Dit special issue uit 1978 vormde het startpunt voor enkele tientallen publicaties over (financieel) management ten tijde van bezuinigingen bij de overheid. In het vervolg van dit artikel wordt aan vier aspecten op het terrein van bezuinigingen bij de overheid aandacht besteed. Hierbij wordt achtereenvolgens ingegaan op de strategieën die bij bezuinigingen kunnen worden gehanteerd (decrementele of gerichte bezuinigingen), de soorten kosten en activiteiten waarop wordt gekort, de wijze van besluitvorming rond bezuinigingen en de wijze van budgettering.

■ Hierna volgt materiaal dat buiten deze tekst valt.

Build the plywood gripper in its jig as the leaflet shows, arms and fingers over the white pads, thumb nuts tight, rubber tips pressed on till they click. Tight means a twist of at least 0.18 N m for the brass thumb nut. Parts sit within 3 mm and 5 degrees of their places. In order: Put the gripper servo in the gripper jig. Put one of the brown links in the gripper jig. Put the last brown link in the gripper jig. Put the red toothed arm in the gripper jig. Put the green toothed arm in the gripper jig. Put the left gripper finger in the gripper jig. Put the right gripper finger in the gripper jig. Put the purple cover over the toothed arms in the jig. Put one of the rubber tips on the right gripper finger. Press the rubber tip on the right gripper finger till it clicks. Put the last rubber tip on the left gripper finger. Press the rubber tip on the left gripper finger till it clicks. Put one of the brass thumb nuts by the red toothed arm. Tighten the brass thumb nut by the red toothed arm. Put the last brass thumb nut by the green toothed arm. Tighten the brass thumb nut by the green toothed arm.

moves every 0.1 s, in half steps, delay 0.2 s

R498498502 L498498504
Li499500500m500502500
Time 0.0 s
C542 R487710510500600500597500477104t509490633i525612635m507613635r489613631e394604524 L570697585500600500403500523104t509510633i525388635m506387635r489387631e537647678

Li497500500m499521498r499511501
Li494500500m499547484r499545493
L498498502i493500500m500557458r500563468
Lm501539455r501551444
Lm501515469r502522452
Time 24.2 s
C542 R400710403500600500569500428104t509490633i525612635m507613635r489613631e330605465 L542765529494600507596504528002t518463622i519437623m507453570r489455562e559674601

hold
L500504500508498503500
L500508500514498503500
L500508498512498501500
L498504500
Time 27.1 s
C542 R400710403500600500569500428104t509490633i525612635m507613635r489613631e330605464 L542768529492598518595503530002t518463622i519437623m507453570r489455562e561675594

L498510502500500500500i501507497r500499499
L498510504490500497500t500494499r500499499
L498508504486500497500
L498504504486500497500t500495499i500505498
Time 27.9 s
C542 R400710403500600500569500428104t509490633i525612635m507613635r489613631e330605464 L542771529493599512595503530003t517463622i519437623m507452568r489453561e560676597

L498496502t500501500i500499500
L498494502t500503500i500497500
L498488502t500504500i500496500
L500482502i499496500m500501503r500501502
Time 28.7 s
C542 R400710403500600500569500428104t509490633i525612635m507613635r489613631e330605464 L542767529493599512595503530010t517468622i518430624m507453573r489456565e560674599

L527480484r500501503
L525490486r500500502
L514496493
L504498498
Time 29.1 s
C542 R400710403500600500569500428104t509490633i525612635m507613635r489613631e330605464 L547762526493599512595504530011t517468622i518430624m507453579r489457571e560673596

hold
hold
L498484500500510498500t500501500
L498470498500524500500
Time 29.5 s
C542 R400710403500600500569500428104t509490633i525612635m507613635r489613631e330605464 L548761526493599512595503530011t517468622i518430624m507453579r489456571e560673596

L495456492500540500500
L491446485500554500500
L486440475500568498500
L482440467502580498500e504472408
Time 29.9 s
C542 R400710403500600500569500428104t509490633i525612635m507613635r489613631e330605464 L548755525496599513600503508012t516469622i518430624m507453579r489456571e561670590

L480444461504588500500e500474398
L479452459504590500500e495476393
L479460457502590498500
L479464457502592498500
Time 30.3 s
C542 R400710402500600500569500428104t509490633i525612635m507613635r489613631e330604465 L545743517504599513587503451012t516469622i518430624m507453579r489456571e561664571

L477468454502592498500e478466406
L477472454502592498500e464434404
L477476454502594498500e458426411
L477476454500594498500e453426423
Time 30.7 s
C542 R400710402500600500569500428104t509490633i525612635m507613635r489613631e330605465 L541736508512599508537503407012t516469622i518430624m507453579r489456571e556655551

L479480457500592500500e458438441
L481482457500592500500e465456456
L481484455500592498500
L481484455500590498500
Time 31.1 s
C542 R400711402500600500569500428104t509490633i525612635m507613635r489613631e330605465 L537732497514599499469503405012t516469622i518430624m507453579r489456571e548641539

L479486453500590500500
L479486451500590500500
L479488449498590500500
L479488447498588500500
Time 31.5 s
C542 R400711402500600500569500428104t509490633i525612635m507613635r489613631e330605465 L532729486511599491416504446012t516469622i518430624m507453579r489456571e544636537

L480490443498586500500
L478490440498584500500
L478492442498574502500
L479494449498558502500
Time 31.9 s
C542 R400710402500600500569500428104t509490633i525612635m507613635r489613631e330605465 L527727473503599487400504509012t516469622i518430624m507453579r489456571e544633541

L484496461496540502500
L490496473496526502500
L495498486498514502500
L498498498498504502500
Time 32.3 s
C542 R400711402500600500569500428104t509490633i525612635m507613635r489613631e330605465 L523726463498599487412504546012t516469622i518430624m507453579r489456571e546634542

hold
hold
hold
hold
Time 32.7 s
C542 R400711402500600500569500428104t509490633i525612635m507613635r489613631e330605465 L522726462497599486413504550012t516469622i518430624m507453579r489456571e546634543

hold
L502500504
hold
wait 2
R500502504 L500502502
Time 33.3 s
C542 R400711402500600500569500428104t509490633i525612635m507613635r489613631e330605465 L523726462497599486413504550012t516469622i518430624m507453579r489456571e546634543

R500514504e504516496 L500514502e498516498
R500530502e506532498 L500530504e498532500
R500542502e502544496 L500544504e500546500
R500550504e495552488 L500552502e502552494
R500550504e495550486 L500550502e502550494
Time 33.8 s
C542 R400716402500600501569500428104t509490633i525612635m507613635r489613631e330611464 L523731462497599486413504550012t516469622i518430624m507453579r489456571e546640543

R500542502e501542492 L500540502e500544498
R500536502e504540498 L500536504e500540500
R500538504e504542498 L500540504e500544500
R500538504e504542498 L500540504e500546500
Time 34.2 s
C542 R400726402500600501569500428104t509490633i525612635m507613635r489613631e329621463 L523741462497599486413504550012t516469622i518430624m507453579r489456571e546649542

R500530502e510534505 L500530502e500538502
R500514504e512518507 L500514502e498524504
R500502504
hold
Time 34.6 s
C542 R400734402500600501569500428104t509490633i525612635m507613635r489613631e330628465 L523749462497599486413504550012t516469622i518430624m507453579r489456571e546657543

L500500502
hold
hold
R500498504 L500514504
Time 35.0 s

Bij het onderscheiden en bespreken van deze aspecten sluiten we voor een belangrijk deel aan bij het literatuuroverzicht van Raudla et al. (2013), dat zij in opdracht van de Europese Unie vervaardigden. We sluiten dit artikel af met het behandelen van een tweetal publicaties die ingaan op de verschillen tussen de publieke en private sector en wat deze betekenen voor het denken over bezuinigingen en de organisaties die deze moeten doorvoeren.

Bezuinigingsstrategieën
Hoewel er door verschillende auteurs diverse termen worden onderscheiden ten aanzien van hoe bezuinigingen kunnen worden geëffectueerd, is het meest gemaakte onderscheid dat tussen de decrementele/ gespreide benadering en gerichte bezuinigingen. Eerstgenoemde kenmerkt zich door een werkwijze waarbij bezuinigingen gelijkelijk worden verdeeld over een organisatie, laatstgenoemde door een aanpak waarbij rationele en strategische keuzes worden gemaakt ten aanzien van waarop gaat worden bezuinigd. Hoewel de gerichte bezuinigingen superieur lijken te zijn ten opzichte van de decrementele benadering, zijn er ook diverse voordelen verbonden aan de decrementele aanpak. Zo verlaagt het de kosten van besluitvorming, minimaliseert het conflicten en wordt het als eerlijk beschouwd (Raudla et al., 2013, p. 7). Er zijn zelfs auteurs die stellen dat het helpt om de teamspirit te verhogen (Levine, 1979, p. 182). Evidente nadelen zijn er echter ook. Zo stellen Raudla et al. (2013, p. 8) dat door op deze wijze te bezuinigen de publieke behoeften en preferenties niet worden weerspiegeld, alsmede dat het efficiënte organisaties kan straffen, de uiteenlopende behoeften van eenheden niet meeneemt en kan leiden tot een vermindering in serviceniveaus en kwaliteit.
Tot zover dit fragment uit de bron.